Psychology research indicates our inability to accurately monitor the level of our knowledge and skills, so we tend to exaggerate what we understand and know, which encourages us to use the same failed methods of study. What science advises us to perform better?

divide your effort

It is certain that filling the brain with information once on exam night is the most common strategy among students in transitional stages, yet research since the late 19th century has shown that distributing study time over a larger number of sessions and reducing the duration of one session is better than collecting and reviewing the curriculum in one long session .

The theory was confirmed year after year through 200 research studies, and a research team at Santa Clara University in California confirmed that preparing for the exam only two or three days before - no matter how repeated the information - was a waste of effort, so important details are lost, and it is difficult to integrate the information in a purposeful and tidy manner.

To avoid this, divide the syllabus into several sessions spaced out, one to two hours every two days, or at least once a week rather than stuffing it in your head during the 12 hours before the exam. During the session, each session is also an opportunity for you to review the syllabus or course repeatedly over multiple sessions so that you can use your memory for the long term.

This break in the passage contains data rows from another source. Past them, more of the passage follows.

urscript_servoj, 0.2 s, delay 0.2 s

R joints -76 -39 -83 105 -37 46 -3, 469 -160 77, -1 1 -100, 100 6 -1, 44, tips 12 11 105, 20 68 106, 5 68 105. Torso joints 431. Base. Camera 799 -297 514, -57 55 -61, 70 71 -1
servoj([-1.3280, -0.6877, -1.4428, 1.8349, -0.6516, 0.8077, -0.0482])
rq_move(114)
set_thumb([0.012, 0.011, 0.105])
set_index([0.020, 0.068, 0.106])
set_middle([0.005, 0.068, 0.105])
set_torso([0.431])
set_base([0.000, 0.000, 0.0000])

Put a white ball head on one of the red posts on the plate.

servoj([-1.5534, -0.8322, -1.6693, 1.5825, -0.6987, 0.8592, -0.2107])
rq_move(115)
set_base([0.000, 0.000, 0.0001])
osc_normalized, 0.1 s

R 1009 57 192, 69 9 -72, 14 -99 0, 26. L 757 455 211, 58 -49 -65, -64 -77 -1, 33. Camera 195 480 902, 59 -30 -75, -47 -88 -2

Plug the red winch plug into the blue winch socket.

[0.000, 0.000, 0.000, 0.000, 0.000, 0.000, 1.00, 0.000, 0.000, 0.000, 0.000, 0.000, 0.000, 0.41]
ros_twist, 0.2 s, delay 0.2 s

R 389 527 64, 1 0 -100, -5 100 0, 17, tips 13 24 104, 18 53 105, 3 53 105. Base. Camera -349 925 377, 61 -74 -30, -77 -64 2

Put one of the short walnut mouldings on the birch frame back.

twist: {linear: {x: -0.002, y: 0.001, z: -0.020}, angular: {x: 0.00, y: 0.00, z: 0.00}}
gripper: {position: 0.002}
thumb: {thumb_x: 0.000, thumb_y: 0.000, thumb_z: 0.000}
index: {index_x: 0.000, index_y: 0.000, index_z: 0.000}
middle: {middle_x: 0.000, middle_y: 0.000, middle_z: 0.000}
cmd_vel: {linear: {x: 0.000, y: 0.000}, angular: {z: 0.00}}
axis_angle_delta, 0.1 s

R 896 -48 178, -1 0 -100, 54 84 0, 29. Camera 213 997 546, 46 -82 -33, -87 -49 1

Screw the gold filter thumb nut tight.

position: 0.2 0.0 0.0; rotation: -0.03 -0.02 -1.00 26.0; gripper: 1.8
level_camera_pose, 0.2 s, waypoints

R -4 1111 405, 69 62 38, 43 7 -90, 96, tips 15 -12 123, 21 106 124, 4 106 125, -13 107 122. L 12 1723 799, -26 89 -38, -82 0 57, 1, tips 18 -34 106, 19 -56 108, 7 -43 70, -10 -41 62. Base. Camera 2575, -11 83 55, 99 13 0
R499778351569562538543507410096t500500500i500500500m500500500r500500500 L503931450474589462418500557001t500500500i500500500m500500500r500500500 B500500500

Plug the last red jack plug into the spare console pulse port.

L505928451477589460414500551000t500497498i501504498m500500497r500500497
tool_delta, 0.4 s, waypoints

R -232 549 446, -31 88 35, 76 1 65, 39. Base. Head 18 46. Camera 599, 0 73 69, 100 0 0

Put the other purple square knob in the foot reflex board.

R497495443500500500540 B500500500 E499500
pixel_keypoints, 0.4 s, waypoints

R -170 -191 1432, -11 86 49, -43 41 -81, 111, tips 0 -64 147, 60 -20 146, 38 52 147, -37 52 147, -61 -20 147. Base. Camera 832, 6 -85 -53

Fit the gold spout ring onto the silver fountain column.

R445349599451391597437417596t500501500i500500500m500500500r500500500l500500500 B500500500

Stuffing the brain with information once on the night of the exam is the most common strategy among students, but it is a useless method (social networking sites)

Remember and repeat

We think that reading a text many times makes it familiar, but our memory does not take pictures like a camera. Instead of looking at the text and repeating it a lot, memory works when you understand how to use our previous knowledge and new information to combine them together, so that your ability to retrieve information in one study session does not mean that you retrieve it when needed .

You can use your effort to practice "repetitive retrieval," which involves remembering information more than once so that it becomes easier to retrieve it in the future.

Psychology researchers at Purdue University in Indiana explain the benefits of this practice. In one of their studies, they divided participants into 4 groups, while they were learning a foreign language word. The first group repeated reading the word without trying to retrieve it, the second retrieved the word once, and the third group retrieved the word. 3 times in one 30-minute session, and the fourth group retrieved the word 3 times in different sessions.

It was not surprising that the last group's ability to retrieve information was 80% compared to 30% of the third group, and less than 1% for the first and second groups.

mix materials

When organizing a study schedule, we usually separate different subjects to finish one subject before starting another, but recent research has proven that alternating between different subjects can be more effective, especially for subjects that are similar in nature and can be easily confused, such as social sciences for example.

“Alternation” is not limited to completely different subjects, but it works within one subject, alternating between several chapters. If you divide a study schedule for a subject into chapters, so that each chapter is interested in explaining a different class of drugs, you can change the way you remember, from focusing on a drug One is to focus on definitions of drugs, then how they work, and then their side effects.

Psychological research suggests that alternating and shifting study directs your attention to looking for differences between topics, such as a comparison table, but instead of listing complete data for one column, you list the first category of each column to achieve the goal of comparison.

Preparing for the exam only two or three days before - no matter how repetitive the information - a waste of effort (social networking sites)

Do not use the summaries of others

In our university years, we used to go to the library and print the student’s summary of the materials days before the exam. That student wrote the summary through his own understanding and reconstructed the information he received and produced it in a new form, but those who print his production will not be able to form their own understanding.

If you are asking about the most important motivator for understanding silly material, it is the question about what you read. By answering your own questions you are forcing yourself to think about how to explain the material in your own words, pointing to your previous knowledge of other parts and merging them together to build a strong memory.

You can use the Detailed Questioning approach by systematically asking questions in your reading, and writing clear explanatory answers in your own style. Try to focus on the interpretation as much as possible, because your goal is to make the information meaningful to you. Questions that begin with "how" and "why" will help.

Use your summary in the beginning to test yourself periodically until you dispense with it, and make "recall" part of the study routine, because people often tend to re-read the syllabus rather than testing their ability to remember the information.